In my view, the ultimate proof as to whether you deeply understand something is when you can engage in rigorous synthesis using that thing, or correctly explain it to others without using terminology as a crutch.

Getting to that level of understanding is not merely a function of the recognized accomplishment level of your peers or your instructor. What imbues people with a deep understanding varies from person to person, and many really benefit from a deliberative, instruction and discussion/conversation-focused instructor. My casual observation of MIT is that the level of instruction can be far from the best I've seen, because the students are so bright or so fast that they don't need much from the instructor in order to immediately see the conceptual space.

Imagine however that you are no intellectual slouch, but maybe are a more contemplative and deliberate thinker. You may be penalized in an environment like this, which bears no representation on whether or not you can get to the same quality and depth of understanding as your peers. I once had an MIT-educated professor say, "I know how to grade these exams. My 'A' students will finish the exam in the time allotted, my 'B' students will finish most of the exam, the 'C' students less so." This infuriated me then, and infuriates me now. The counterpoint was a (well-known) UMich-educated professor, one of the best I had, that gave challenging exams with no practical timelimit. He inspired me to be very ambitious as the lead on a free-form semester group project, so much so that it was clear we wouldn't finish during the semester. He saw how ambitious it was, and gave us an incomplete until we could turn it in the next semester.

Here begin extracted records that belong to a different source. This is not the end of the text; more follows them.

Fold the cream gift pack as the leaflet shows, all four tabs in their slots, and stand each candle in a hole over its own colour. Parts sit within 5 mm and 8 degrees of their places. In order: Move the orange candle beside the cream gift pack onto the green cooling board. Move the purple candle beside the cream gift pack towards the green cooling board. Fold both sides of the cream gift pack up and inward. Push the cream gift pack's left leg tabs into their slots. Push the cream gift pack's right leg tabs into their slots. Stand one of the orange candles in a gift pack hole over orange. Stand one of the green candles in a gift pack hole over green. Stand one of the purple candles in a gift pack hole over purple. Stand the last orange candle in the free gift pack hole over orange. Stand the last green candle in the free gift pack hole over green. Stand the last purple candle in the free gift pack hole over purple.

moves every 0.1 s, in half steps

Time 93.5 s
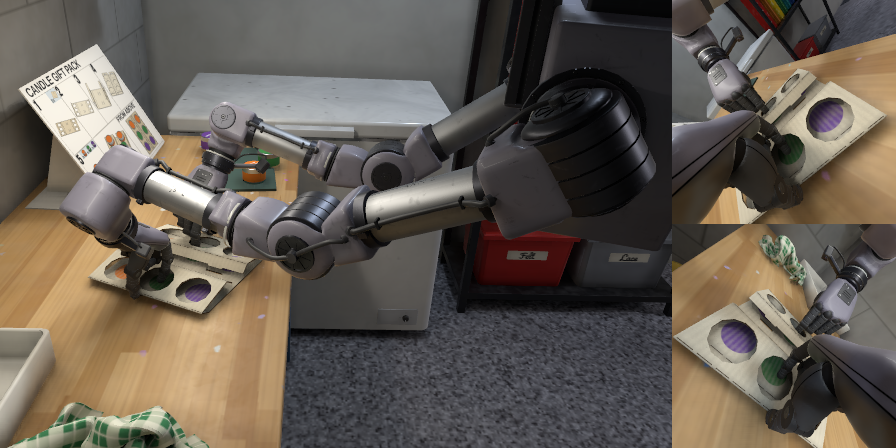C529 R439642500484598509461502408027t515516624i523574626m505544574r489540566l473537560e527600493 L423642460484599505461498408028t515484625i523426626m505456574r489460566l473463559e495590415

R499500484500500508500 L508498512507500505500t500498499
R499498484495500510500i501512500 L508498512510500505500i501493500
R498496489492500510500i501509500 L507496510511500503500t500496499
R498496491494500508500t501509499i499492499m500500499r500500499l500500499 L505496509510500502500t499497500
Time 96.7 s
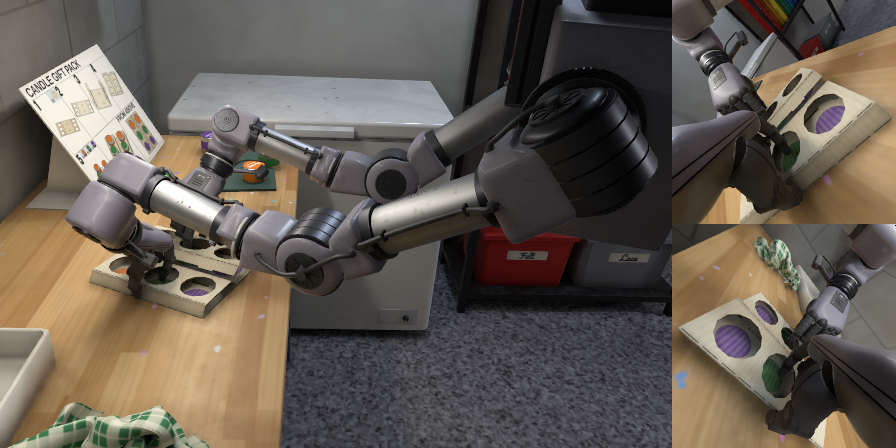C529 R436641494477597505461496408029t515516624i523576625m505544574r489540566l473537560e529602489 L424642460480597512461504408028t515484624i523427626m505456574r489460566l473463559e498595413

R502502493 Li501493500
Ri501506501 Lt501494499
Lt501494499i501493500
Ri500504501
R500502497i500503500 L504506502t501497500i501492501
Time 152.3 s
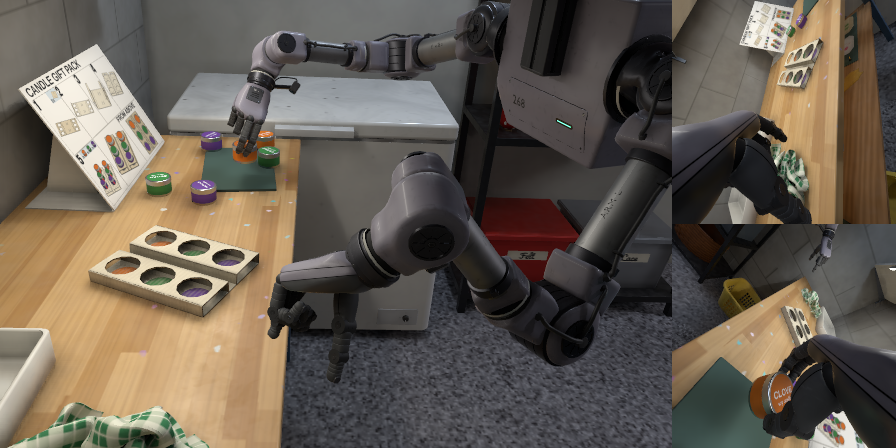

We did, and it was a really nice body of work.

I've seen similar patterns in the rest of my education. I've always gotten the most not from the best-credentialed professors, but from those who themselves understand deeply and make the material and themselves open to the interested learner.

This is ultimately what teaching and learning should be about, and can easily take place at any good institution, not just the MITs of the world. In my field of engineering, there is no significant correlation between those who were educated at MIT or Stanford, and the impact of their contributions to what is in the field and has truly advanced the state-of-the-art.